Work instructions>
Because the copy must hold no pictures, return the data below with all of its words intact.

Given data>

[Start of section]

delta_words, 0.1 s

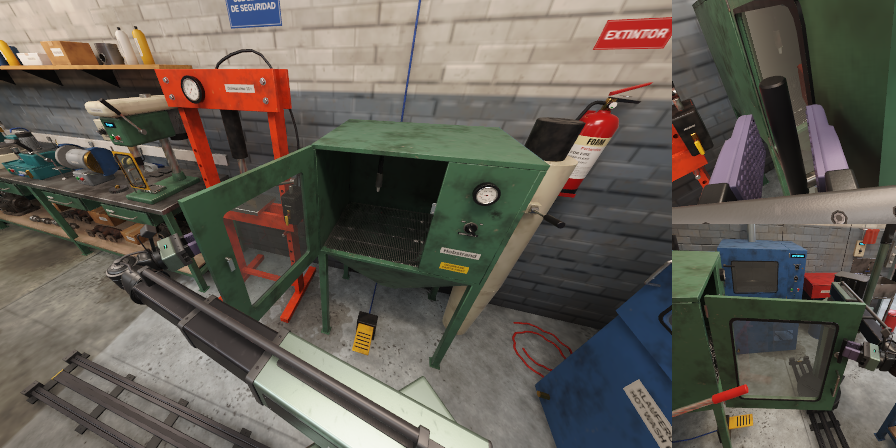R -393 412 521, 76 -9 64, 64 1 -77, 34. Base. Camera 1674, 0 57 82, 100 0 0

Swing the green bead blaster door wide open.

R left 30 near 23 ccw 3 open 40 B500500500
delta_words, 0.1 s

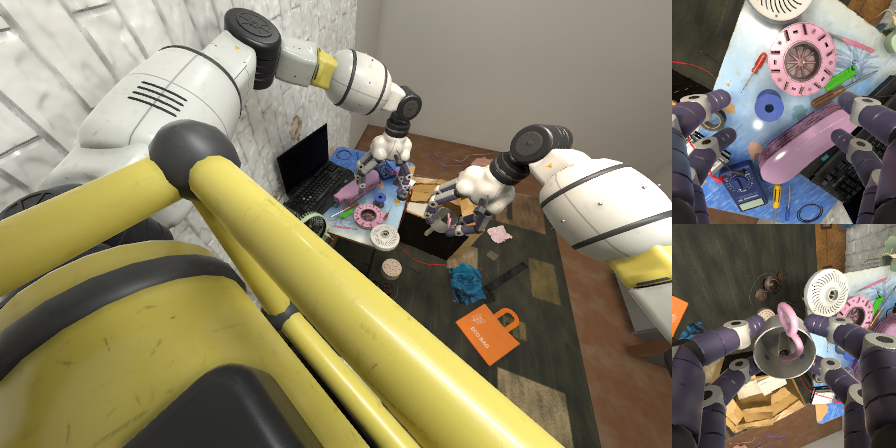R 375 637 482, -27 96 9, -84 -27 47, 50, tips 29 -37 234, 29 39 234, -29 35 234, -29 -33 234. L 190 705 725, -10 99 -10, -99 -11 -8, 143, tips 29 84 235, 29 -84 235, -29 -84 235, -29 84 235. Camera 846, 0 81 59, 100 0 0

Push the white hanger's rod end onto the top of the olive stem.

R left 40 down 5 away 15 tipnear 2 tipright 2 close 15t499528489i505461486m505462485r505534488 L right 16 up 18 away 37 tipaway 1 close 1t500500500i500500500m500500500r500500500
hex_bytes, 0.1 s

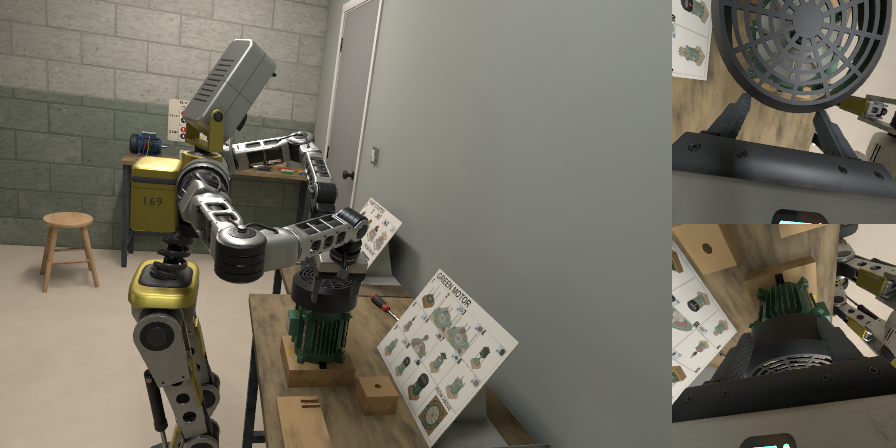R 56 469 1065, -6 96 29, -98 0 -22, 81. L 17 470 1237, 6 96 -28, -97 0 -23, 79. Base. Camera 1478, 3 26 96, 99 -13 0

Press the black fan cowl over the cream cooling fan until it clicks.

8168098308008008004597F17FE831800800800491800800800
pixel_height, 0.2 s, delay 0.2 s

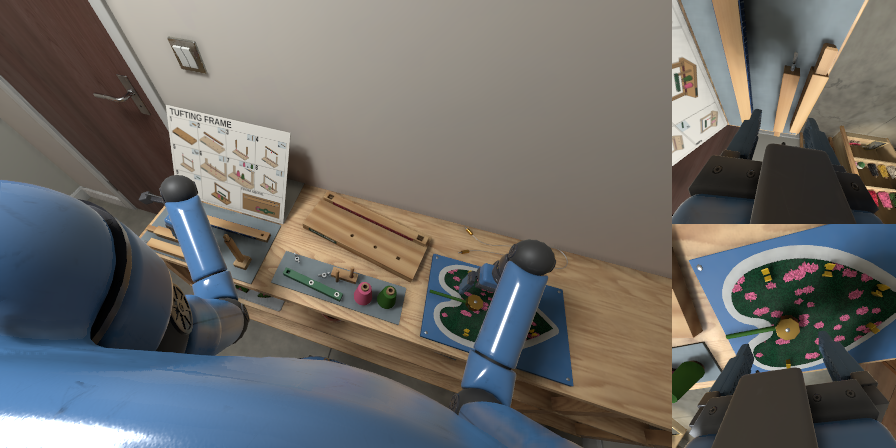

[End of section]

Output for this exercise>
delta_words, 0.1 s

R -393 412 521, 76 -9 64, 64 1 -77, 34. Base. Camera 1674, 0 57 82, 100 0 0

Swing the green bead blaster door wide open.

R left 30 near 23 ccw 3 open 40 B500500500
delta_words, 0.1 s

R 375 637 482, -27 96 9, -84 -27 47, 50, tips 29 -37 234, 29 39 234, -29 35 234, -29 -33 234. L 190 705 725, -10 99 -10, -99 -11 -8, 143, tips 29 84 235, 29 -84 235, -29 -84 235, -29 84 235. Camera 846, 0 81 59, 100 0 0

Push the white hanger's rod end onto the top of the olive stem.

R left 40 down 5 away 15 tipnear 2 tipright 2 close 15t499528489i505461486m505462485r505534488 L right 16 up 18 away 37 tipaway 1 close 1t500500500i500500500m500500500r500500500
hex_bytes, 0.1 s

R 56 469 1065, -6 96 29, -98 0 -22, 81. L 17 470 1237, 6 96 -28, -97 0 -23, 79. Base. Camera 1478, 3 26 96, 99 -13 0

Press the black fan cowl over the cream cooling fan until it clicks.

8168098308008008004597F17FE831800800800491800800800
pixel_height, 0.2 s, delay 0.2 s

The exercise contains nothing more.